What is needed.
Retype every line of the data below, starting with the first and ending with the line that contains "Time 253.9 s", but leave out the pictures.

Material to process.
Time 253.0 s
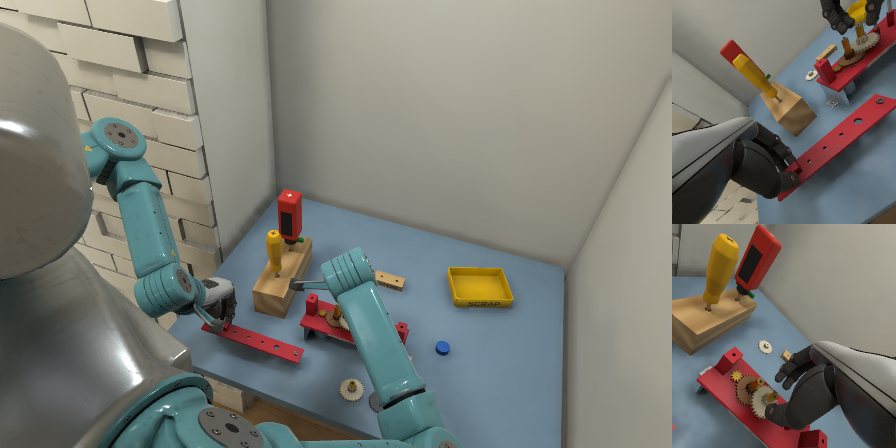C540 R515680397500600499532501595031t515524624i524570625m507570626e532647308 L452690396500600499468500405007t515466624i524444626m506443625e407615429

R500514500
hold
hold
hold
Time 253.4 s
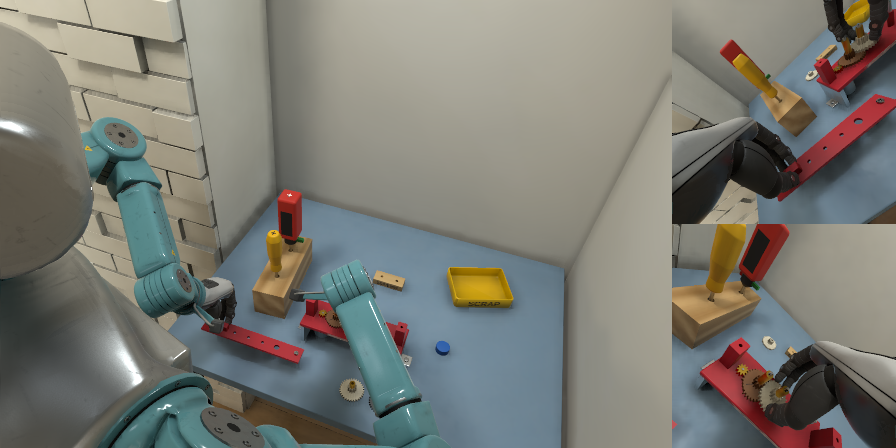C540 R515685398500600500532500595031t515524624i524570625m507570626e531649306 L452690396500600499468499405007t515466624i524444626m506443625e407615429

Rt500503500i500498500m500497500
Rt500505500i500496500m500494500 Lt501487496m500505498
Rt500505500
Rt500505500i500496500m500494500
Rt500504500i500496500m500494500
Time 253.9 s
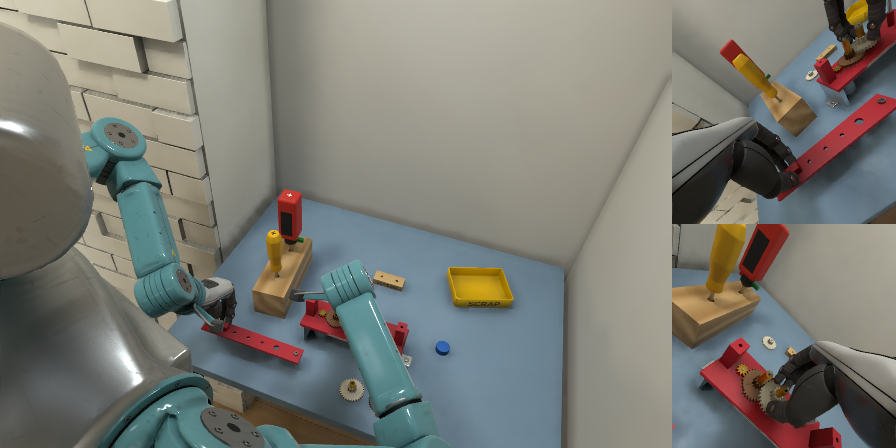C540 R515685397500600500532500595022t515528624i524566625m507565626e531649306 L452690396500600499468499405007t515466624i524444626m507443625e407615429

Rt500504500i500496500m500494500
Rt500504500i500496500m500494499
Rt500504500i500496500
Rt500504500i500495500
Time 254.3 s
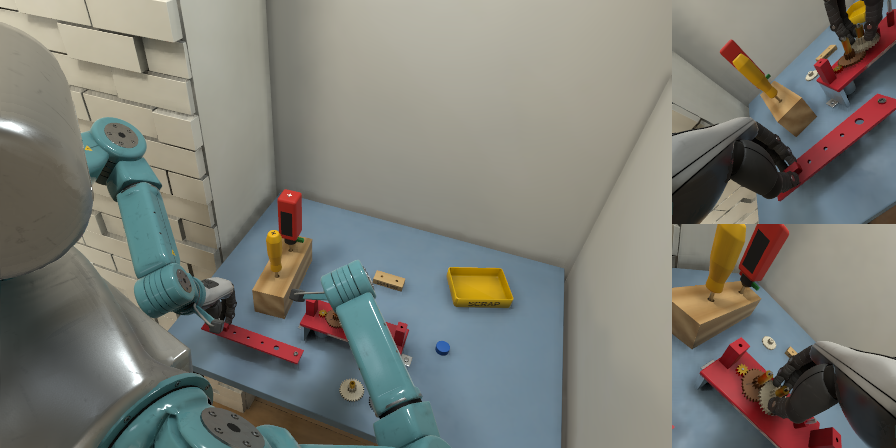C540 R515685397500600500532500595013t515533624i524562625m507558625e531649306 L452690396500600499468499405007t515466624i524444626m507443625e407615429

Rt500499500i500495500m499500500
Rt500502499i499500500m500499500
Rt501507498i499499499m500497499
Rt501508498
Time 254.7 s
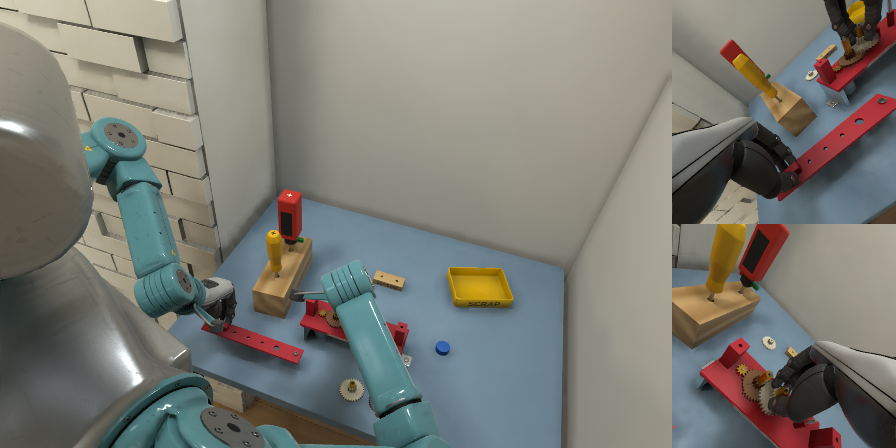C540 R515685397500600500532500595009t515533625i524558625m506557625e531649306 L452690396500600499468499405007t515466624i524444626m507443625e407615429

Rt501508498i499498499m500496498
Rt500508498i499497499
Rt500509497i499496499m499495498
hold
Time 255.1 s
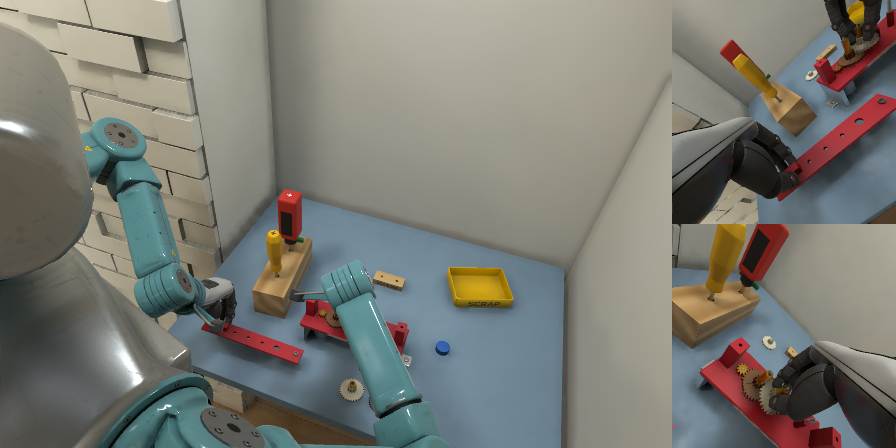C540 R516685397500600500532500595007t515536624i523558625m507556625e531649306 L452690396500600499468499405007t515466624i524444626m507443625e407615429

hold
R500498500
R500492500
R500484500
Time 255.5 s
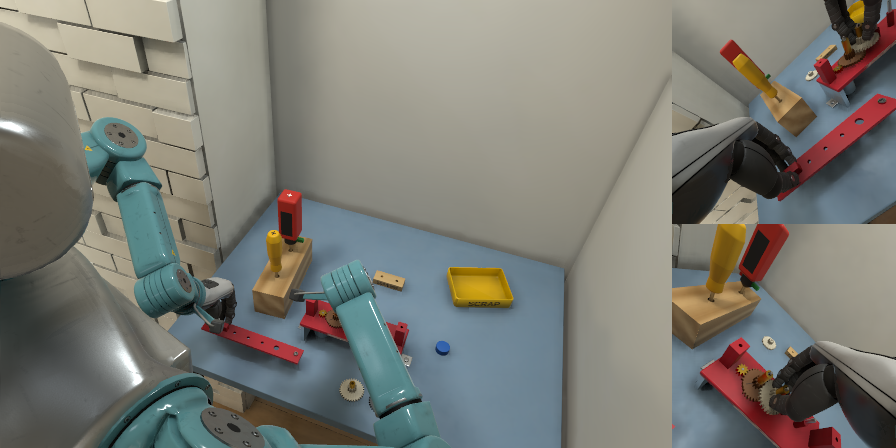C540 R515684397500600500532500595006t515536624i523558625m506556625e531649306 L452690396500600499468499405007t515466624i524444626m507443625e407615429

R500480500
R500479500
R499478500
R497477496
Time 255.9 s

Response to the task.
Time 253.0 s
C540 R515680397500600499532501595031t515524624i524570625m507570626e532647308 L452690396500600499468500405007t515466624i524444626m506443625e407615429

R500514500
hold
hold
hold
Time 253.4 s
C540 R515685398500600500532500595031t515524624i524570625m507570626e531649306 L452690396500600499468499405007t515466624i524444626m506443625e407615429

Rt500503500i500498500m500497500
Rt500505500i500496500m500494500 Lt501487496m500505498
Rt500505500
Rt500505500i500496500m500494500
Rt500504500i500496500m500494500
Time 253.9 s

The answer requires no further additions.